Гражданская рапсодия. Сломанные души | страница 39
По Биржевому спуску проехали две кухонных упряжки и встали в очередь к броневику. Металлические трубы печей покрылись ледяным налётом, сидевшие на задках повара дремали, укутавшись в овчинные тулупы. По всем фронтовым приметам выходило, что раньше полудня кормить не будут.
— Это правда, меня не было в Петербурге, — кивнул Донсков, — но я видел, как расстреливали людей в Киеве. И, поверьте, безо всяких на то оснований. Просто выводили на улицу, ставили к стене и именем революционного трибунала… Вы зря считаете, Мстислав Владимирович, что я ничего не вижу и не понимаю. Эта ненужная никому революция, беззаконие, мусор на улицах, неприятны мне так же, как и вам. И я бы просил вас впредь выбирать выражения в мой адрес. Определения вроде «глупец» и прочее среди офицеров русской армии неприемлемы!
Донсков поднял воротник шинели и, прикрывая руками лицо от ветра, пошёл к интендантским телегам. Кобель перестал вдруг лаять и завыл, будто по покойнику. Сторож снова цыкнул на него, на этот раз пёс послушался, замолчал и полез в будку.
— Слышали? Ему это неприятно, — Мезерницкий обернулся к Толкачёву. — Интеллигент. К чёрту таких. Раздражает.
Толкачёв не ответил. Ему было всё равно, что думает Мезерницкий о Донскове и что думает Донсков о Мезерницком. Вмешиваться в их отношения и вставать на чью-либо сторону он не собирался. Он попробовал представить, где сейчас Катя в этот холодный, ночной, неурочный час. По всей видимости, спит. В тёплой комнате на Барочной. И слава богу. Некрашевич сказал, что полковник Хованский, назначенный руководить сводным отрядом, принципиально запретил включать женщин в состав роты даже в качестве сестёр милосердия. Шуму из-за этого запрета вышло много. В организацию успели записаться более тридцати женщин. Они потребовали объяснений у самого Алексеева, на что Михаил Васильевич, приехавший на Барочную лично проводить добровольцев, только развёл руками. Не обошлось без слёз, причём суть этих слёз была где-то далеко за гранью понимания любого нормального человека, ибо плакать по причине того, что тебя не отправляют на смерть в бой, было попросту смешно.
Некрашевич не сдерживал иронии, когда рассказывал об этом, а Толкачёв подумал: как бы отреагировал сам Некрашевич, если бы в бой не взяли его?
Но что бы там ни было, Хованский прав в своём решении.

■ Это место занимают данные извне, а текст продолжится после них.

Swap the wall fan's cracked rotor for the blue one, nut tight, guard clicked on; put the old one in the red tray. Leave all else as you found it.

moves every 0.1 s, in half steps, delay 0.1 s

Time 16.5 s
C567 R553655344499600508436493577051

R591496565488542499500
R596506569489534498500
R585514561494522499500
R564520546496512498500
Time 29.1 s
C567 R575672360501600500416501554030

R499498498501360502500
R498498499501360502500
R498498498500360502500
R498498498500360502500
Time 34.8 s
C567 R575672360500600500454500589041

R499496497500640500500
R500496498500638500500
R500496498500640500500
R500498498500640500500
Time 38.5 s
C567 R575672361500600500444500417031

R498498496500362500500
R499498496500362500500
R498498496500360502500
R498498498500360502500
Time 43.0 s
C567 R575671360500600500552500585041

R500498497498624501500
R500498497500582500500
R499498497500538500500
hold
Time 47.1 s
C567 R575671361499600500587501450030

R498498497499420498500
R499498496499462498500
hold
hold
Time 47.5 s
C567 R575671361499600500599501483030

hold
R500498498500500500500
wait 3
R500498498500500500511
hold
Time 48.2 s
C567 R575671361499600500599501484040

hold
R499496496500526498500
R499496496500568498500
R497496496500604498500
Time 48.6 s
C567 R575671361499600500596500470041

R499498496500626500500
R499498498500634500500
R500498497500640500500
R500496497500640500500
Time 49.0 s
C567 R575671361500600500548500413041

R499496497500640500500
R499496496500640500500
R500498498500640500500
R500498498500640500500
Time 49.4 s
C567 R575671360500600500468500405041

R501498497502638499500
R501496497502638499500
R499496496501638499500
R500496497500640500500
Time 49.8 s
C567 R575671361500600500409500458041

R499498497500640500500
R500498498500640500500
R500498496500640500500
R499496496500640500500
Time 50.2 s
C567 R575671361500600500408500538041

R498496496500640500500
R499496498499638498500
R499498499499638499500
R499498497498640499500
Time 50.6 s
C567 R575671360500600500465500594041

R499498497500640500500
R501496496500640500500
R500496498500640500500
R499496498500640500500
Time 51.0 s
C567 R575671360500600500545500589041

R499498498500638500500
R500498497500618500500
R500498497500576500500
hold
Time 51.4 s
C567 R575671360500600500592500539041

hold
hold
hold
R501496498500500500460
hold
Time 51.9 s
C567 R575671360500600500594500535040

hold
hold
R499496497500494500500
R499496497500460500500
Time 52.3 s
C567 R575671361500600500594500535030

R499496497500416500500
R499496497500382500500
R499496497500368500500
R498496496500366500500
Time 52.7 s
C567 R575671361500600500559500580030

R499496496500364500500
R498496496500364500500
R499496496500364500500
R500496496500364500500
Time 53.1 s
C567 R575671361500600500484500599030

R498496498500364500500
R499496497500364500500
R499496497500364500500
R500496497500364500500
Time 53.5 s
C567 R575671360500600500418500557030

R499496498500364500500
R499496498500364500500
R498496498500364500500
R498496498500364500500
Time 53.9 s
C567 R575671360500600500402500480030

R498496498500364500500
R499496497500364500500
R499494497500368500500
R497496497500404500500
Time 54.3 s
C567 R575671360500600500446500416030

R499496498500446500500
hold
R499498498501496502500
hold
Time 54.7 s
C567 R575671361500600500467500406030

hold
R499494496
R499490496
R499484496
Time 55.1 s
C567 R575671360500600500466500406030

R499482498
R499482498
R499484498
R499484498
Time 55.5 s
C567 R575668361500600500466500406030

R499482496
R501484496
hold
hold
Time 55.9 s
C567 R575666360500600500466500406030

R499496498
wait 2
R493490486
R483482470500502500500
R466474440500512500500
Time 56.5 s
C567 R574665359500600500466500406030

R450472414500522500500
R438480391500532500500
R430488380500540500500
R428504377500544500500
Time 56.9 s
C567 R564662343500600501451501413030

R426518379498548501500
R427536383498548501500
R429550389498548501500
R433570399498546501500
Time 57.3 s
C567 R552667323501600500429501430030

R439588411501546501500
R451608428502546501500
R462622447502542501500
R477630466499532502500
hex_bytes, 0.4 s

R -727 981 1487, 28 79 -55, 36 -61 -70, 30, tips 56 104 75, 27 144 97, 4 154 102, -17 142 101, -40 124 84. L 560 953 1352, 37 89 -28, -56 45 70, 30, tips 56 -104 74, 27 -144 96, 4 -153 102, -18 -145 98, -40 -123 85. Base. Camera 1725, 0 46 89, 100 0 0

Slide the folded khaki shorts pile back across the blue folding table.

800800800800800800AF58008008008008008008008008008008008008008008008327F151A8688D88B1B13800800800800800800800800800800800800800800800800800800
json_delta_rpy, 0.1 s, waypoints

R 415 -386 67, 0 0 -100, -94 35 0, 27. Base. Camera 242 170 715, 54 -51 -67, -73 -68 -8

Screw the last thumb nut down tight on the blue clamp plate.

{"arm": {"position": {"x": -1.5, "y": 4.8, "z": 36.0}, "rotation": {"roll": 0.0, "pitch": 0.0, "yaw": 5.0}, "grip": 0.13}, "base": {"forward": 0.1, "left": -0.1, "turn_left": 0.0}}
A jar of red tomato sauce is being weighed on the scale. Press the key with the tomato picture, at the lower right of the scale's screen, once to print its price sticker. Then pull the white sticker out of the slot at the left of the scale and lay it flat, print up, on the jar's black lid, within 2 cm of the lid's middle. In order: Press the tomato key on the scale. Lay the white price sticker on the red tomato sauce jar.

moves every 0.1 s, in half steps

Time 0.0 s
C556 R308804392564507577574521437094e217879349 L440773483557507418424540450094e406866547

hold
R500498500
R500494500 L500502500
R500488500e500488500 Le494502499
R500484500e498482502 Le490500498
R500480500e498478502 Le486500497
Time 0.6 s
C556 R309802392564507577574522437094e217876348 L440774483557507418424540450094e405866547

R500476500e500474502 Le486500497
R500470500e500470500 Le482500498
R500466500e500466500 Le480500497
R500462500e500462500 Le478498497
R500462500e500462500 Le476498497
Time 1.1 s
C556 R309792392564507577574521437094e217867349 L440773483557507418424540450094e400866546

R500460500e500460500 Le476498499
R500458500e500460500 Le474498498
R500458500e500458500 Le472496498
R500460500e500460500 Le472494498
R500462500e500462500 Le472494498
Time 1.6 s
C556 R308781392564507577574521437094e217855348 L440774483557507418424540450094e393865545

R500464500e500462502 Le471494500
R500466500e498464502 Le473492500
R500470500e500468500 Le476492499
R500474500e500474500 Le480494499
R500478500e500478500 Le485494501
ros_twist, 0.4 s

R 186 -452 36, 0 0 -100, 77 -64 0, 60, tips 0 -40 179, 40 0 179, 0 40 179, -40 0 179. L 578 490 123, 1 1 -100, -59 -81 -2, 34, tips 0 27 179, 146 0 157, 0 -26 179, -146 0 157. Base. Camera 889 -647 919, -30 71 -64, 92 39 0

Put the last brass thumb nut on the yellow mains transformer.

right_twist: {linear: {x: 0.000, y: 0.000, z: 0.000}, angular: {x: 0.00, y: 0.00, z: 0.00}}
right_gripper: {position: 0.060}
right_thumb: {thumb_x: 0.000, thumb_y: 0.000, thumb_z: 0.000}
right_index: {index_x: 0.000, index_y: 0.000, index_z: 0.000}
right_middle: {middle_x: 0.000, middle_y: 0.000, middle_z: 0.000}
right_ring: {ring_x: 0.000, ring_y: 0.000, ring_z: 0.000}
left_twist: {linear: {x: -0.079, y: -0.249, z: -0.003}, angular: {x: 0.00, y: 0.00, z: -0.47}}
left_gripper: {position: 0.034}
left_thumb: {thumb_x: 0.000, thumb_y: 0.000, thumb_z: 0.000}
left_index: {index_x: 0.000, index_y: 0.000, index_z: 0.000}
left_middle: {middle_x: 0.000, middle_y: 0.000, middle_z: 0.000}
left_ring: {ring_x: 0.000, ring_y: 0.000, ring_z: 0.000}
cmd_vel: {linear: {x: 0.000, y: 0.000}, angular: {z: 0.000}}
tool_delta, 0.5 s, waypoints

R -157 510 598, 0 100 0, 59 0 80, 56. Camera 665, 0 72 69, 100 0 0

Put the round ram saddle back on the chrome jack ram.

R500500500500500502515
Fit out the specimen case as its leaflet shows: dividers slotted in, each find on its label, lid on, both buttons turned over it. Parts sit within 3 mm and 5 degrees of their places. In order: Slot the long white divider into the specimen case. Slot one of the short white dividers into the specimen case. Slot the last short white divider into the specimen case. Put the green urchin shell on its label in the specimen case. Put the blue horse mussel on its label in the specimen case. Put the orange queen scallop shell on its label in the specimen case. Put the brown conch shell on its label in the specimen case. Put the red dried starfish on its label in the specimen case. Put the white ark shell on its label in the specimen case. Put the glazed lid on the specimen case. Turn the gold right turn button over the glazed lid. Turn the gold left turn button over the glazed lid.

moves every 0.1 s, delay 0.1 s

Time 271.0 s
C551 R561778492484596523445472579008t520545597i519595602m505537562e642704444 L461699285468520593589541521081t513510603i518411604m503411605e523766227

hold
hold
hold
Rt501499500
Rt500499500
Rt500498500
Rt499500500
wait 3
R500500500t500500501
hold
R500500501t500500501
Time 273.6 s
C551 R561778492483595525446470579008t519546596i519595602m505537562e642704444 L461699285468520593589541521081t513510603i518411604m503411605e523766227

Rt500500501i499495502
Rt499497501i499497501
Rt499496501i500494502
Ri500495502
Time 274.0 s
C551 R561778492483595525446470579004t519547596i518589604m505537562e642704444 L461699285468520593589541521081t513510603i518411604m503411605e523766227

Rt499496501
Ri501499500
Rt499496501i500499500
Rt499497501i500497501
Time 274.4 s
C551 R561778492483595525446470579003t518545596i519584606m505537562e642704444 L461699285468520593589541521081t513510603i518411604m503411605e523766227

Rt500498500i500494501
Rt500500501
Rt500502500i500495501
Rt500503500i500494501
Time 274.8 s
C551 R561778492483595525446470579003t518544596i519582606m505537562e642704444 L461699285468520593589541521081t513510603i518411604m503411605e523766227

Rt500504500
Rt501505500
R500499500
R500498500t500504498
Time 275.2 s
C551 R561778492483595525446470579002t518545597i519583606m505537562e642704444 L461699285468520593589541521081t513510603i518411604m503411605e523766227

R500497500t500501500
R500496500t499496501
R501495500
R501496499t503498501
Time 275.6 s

Не женское дело ходить в атаку. Толкачёв видел этих доброволиц, когда шёл по коридору в кабинет полковника Звягина. Они стояли у дверей столовой комнаты — стайка бесноватых пичужек. Хрупкие, красивые, в новеньких гимнастёрках. Молодые. Старшей вряд ли более двадцати. Куда они спешат, куда рвутся? Сидели бы дома. Каждая капелька пролитой ими крови никогда и ни чем не оправдается.